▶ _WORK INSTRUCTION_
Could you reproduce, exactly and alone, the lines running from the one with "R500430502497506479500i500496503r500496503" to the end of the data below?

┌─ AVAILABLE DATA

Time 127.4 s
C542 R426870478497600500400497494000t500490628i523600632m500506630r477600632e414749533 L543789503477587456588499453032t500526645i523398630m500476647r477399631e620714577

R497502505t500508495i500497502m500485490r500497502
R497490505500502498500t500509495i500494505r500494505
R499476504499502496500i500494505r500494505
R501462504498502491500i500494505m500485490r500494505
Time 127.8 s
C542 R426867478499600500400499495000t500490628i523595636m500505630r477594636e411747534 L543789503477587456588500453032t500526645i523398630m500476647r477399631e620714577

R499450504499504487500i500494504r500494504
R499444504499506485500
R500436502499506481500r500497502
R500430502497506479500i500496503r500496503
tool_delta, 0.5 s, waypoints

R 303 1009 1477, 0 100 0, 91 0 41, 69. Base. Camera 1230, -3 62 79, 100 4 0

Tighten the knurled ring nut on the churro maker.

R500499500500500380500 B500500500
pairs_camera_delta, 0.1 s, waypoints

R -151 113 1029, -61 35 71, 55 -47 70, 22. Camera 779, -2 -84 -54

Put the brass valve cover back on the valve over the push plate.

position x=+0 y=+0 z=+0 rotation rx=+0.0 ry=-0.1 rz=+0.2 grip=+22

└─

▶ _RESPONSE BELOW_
R500430502497506479500i500496503r500496503
tool_delta, 0.5 s, waypoints

R 303 1009 1477, 0 100 0, 91 0 41, 69. Base. Camera 1230, -3 62 79, 100 4 0

Tighten the knurled ring nut on the churro maker.

R500499500500500380500 B500500500
pairs_camera_delta, 0.1 s, waypoints

R -151 113 1029, -61 35 71, 55 -47 70, 22. Camera 779, -2 -84 -54

Put the brass valve cover back on the valve over the push plate.

position x=+0 y=+0 z=+0 rotation rx=+0.0 ry=-0.1 rz=+0.2 grip=+22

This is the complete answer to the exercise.